Many species of bacteria tend to form biofilms and many biofilms are polymicrobial, being composed of more than just one bacterial species. They include Gram-positive pathogens like Staphylococcus epidermidis, Staphylococcus aureus and Streptococcus pneumoniae as well as Gram-negative ones such as Pseudomonas aeruginosa and Escherichia coli. Biofilms confer many advantages to microorganisms since they allow them to temporarily exist in a multicellular state. This allows for survival in fluctuating and hostile environments9.

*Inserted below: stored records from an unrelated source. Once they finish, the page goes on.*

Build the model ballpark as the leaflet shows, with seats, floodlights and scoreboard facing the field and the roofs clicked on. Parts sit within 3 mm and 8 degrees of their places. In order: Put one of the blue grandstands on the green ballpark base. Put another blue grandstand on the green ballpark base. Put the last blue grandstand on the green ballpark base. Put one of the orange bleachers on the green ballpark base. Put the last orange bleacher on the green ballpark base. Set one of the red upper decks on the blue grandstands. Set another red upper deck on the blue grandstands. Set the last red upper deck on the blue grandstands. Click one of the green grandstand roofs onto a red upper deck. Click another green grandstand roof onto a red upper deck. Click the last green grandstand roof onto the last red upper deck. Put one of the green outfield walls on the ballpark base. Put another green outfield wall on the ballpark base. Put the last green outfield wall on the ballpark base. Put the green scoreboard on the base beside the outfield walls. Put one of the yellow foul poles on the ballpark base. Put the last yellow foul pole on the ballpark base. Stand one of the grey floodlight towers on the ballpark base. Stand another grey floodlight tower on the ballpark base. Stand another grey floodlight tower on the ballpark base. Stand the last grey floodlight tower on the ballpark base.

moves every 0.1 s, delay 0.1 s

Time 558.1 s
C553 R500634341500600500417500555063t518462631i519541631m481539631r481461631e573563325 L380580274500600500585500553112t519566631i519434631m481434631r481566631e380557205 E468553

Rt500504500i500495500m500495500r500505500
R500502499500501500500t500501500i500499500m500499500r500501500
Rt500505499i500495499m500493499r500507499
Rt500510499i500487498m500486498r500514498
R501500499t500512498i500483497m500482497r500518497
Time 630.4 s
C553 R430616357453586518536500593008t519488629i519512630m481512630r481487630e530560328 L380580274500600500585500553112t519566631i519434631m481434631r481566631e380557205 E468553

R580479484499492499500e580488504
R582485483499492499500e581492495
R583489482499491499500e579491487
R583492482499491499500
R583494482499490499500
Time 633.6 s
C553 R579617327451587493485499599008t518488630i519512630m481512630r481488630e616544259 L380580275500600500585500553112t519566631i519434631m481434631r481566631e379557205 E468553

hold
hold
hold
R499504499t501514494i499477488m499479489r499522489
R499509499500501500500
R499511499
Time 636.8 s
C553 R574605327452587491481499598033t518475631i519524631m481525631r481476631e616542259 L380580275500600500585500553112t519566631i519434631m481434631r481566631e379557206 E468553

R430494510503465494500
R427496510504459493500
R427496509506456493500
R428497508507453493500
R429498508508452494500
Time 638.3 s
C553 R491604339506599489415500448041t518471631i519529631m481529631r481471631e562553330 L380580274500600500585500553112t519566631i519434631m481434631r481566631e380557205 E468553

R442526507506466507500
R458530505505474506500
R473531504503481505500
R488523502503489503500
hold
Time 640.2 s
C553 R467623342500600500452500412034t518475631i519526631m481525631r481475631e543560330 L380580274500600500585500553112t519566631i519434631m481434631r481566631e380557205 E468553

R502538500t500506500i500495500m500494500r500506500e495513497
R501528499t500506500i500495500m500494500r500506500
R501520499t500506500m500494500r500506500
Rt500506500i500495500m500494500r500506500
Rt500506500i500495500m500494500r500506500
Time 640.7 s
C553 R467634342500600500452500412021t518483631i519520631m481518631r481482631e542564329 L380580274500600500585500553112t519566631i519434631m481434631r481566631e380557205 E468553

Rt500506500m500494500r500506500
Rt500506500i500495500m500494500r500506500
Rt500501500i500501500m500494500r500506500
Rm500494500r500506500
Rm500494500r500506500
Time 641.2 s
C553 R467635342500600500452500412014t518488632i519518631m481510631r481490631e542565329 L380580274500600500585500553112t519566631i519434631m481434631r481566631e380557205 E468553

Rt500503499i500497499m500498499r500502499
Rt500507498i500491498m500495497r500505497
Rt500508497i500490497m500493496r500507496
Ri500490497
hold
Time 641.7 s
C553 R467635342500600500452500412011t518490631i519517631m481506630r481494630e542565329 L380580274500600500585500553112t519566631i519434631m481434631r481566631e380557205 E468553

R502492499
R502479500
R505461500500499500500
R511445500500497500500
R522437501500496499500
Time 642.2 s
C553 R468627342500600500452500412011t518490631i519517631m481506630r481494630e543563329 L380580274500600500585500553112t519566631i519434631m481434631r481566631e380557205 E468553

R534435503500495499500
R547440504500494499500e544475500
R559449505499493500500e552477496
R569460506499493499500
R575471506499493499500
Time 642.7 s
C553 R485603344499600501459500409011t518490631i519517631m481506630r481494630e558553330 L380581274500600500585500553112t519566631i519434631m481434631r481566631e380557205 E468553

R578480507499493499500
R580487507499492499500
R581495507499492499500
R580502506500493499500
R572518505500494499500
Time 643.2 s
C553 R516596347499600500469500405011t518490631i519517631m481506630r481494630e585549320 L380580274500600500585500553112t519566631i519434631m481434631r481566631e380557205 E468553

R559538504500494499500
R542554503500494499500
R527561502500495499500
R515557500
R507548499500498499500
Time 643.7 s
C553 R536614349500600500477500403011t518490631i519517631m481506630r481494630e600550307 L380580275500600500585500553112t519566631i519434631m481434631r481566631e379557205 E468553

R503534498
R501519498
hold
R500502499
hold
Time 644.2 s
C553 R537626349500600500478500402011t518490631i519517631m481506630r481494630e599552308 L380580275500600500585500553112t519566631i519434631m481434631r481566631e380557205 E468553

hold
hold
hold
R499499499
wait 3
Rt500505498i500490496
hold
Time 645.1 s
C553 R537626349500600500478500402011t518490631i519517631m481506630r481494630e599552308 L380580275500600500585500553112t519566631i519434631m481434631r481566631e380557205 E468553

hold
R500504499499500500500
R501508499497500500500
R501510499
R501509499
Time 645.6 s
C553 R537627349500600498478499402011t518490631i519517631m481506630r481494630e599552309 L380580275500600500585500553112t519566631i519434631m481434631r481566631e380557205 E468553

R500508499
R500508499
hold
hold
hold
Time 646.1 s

The encapsulating matrix of a biofilm usually accounts for up to 90% of its biomass. It physically and chemically protects bacteria from dehydration, mechanical stress, predation, oxidizing agents, radiation, and other harmful agents, which include immune defenses and antibiotics9. It allows them to share scarce resources and help contain them in close proximity to one another. This in turn permits exchange of genetic material, which can lead to the spreading of traits, including drug resistance markers and other virulence factors. The presence of environmental gradients within biofilms leads to the formation of subpopulations of bacteria with different metabolic and structural morphologies, which may further confer antibiotic resistance. These include non-dividing persister cells. These bacteria are tolerant to most antibiotics and allow for the reestablishment of biofilms after treatment in clinical settings. This fundamentally leads to the chronic nature of bacterial infections9.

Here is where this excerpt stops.